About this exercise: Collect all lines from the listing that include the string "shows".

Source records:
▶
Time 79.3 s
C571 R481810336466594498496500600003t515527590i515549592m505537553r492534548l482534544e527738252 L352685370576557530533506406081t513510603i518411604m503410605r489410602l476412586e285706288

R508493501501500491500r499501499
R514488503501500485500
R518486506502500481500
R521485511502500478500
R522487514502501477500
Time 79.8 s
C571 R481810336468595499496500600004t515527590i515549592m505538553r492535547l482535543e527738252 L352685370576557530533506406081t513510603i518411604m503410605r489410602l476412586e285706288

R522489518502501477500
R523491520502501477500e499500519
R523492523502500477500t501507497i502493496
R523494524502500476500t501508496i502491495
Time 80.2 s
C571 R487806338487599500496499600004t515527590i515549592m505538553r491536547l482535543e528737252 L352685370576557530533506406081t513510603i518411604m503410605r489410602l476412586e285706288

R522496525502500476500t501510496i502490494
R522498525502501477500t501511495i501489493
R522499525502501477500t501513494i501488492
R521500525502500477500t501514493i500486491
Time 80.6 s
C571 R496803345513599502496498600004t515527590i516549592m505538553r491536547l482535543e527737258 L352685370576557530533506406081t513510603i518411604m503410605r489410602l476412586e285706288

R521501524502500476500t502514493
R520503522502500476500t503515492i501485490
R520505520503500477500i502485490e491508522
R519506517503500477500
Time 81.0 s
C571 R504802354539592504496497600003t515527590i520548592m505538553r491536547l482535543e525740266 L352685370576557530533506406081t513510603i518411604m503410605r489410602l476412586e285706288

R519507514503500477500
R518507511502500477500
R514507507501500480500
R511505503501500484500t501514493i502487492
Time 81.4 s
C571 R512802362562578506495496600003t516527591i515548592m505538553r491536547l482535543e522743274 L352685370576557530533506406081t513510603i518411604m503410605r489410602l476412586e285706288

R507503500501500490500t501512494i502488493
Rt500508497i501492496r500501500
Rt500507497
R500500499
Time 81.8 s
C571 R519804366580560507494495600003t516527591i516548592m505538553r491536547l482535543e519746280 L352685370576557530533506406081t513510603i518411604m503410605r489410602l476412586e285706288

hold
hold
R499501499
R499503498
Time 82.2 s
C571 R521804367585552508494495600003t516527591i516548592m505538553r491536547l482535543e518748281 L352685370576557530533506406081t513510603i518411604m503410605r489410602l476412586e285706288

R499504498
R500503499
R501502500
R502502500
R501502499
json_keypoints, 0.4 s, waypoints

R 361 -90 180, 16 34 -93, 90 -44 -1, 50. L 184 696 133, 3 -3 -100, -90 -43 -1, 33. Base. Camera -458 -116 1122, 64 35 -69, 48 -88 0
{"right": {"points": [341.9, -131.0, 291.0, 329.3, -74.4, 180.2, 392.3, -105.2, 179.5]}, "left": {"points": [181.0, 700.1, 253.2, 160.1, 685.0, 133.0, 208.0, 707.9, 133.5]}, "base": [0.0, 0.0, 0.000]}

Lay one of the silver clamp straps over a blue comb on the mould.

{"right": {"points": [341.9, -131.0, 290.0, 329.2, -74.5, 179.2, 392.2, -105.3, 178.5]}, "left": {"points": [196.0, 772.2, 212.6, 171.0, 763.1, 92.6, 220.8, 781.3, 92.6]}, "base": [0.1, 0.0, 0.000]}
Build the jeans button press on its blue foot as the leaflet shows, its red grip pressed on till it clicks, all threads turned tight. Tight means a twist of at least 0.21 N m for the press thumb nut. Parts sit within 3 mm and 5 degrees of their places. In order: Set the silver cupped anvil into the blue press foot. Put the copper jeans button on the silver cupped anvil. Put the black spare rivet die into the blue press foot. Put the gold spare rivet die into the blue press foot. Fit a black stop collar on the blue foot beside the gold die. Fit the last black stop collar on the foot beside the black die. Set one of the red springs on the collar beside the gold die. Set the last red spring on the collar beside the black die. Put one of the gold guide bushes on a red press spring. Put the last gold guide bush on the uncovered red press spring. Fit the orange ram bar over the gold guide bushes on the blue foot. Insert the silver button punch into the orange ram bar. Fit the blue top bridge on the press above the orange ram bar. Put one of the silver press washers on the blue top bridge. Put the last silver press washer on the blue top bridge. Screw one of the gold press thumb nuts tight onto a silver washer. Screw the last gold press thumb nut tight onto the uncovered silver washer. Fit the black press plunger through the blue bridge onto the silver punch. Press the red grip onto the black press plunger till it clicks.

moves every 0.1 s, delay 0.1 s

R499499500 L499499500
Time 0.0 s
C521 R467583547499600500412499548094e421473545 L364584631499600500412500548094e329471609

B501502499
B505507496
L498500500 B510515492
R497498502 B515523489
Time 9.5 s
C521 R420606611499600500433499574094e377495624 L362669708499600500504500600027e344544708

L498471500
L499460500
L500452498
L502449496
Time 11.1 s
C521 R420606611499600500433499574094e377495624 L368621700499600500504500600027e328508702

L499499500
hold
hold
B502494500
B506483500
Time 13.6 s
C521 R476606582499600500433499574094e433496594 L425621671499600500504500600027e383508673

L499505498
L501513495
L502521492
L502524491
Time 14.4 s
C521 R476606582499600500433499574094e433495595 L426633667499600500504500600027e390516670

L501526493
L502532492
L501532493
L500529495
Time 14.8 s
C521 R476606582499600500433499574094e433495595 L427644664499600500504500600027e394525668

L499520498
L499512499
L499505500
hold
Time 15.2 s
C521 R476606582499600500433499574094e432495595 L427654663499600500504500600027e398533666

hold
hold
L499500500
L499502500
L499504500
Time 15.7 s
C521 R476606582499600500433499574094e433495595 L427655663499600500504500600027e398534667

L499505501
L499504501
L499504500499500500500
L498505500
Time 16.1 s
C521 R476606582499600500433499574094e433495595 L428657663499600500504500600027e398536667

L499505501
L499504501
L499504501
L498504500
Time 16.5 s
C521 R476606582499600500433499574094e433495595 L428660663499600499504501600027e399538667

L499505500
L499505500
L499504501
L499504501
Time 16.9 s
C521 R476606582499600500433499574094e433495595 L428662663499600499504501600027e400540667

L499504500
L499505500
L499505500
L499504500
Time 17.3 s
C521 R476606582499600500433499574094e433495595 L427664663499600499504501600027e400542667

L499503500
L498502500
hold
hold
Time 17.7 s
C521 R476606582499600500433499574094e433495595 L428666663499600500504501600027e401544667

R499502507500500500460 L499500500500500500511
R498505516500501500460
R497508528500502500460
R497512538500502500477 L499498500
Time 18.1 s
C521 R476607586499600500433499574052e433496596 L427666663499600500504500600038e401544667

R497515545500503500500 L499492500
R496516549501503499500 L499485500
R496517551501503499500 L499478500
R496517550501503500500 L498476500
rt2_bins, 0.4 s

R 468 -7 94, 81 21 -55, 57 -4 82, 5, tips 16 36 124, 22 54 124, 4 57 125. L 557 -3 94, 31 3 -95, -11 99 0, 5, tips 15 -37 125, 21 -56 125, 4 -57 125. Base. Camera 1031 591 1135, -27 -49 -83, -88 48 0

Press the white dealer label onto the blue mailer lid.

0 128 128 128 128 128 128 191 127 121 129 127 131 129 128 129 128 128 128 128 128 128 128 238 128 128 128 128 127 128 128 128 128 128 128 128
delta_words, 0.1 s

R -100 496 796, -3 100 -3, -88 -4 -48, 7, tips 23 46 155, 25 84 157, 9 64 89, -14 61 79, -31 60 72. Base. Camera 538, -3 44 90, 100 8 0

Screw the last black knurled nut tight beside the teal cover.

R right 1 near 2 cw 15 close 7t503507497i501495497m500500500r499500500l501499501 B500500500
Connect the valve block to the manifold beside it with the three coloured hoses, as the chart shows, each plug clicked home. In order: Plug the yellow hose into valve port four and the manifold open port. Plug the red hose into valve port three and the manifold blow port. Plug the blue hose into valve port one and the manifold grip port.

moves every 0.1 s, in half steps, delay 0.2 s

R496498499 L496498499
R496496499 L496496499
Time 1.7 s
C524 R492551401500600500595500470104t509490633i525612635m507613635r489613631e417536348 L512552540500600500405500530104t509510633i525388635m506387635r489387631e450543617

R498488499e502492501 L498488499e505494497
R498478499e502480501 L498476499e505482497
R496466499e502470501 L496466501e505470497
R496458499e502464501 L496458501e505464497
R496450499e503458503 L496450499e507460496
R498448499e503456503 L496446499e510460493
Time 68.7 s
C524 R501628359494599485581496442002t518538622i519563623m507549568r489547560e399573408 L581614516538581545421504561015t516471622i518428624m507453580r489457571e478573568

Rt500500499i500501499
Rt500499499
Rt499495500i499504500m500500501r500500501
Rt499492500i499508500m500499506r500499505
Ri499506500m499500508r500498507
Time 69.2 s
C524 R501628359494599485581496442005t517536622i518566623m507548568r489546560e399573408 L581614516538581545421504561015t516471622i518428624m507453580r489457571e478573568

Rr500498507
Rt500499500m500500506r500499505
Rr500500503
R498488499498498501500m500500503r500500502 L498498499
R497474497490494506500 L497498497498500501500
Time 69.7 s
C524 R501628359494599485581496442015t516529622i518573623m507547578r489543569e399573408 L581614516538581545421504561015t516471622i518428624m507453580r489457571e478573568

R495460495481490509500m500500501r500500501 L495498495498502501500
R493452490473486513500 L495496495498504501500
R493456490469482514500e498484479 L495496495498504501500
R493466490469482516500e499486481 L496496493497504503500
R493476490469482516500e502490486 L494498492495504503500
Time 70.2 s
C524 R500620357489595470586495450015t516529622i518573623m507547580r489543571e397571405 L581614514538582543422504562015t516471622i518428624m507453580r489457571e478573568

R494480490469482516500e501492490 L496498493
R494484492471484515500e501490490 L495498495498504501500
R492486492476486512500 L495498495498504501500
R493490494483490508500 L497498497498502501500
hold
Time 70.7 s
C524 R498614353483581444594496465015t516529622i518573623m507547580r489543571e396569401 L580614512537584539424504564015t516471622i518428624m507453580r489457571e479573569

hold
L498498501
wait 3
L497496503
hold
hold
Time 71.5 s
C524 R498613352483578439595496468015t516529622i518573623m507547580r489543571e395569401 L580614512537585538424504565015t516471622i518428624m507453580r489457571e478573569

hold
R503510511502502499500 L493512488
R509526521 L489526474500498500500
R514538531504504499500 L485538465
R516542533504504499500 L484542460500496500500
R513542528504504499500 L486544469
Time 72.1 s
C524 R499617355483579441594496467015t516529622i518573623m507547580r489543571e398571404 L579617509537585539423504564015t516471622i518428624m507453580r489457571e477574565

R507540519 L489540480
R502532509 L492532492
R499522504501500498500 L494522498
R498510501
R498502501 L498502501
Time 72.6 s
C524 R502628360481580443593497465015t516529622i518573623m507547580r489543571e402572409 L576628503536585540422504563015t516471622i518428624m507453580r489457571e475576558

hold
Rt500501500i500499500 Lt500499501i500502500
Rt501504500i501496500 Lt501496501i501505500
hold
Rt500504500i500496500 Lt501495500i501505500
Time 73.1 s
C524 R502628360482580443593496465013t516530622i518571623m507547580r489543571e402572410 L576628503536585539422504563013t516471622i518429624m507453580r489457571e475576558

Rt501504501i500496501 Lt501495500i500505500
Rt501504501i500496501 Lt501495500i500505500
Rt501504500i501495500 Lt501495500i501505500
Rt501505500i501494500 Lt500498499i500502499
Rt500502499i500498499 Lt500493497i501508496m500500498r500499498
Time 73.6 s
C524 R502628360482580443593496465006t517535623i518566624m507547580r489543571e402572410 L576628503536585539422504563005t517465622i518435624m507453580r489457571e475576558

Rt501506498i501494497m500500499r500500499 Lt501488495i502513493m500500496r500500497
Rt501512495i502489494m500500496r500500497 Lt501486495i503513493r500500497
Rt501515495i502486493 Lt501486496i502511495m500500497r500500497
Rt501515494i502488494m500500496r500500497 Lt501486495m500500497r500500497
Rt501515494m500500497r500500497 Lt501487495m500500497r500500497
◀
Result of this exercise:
Build the jeans button press on its blue foot as the leaflet shows, its red grip pressed on till it clicks, all threads turned tight. Tight means a twist of at least 0.21 N m for the press thumb nut. Parts sit within 3 mm and 5 degrees of their places. In order: Set the silver cupped anvil into the blue press foot. Put the copper jeans button on the silver cupped anvil. Put the black spare rivet die into the blue press foot. Put the gold spare rivet die into the blue press foot. Fit a black stop collar on the blue foot beside the gold die. Fit the last black stop collar on the foot beside the black die. Set one of the red springs on the collar beside the gold die. Set the last red spring on the collar beside the black die. Put one of the gold guide bushes on a red press spring. Put the last gold guide bush on the uncovered red press spring. Fit the orange ram bar over the gold guide bushes on the blue foot. Insert the silver button punch into the orange ram bar. Fit the blue top bridge on the press above the orange ram bar. Put one of the silver press washers on the blue top bridge. Put the last silver press washer on the blue top bridge. Screw one of the gold press thumb nuts tight onto a silver washer. Screw the last gold press thumb nut tight onto the uncovered silver washer. Fit the black press plunger through the blue bridge onto the silver punch. Press the red grip onto the black press plunger till it clicks.
Connect the valve block to the manifold beside it with the three coloured hoses, as the chart shows, each plug clicked home. In order: Plug the yellow hose into valve port four and the manifold open port. Plug the red hose into valve port three and the manifold blow port. Plug the blue hose into valve port one and the manifold grip port.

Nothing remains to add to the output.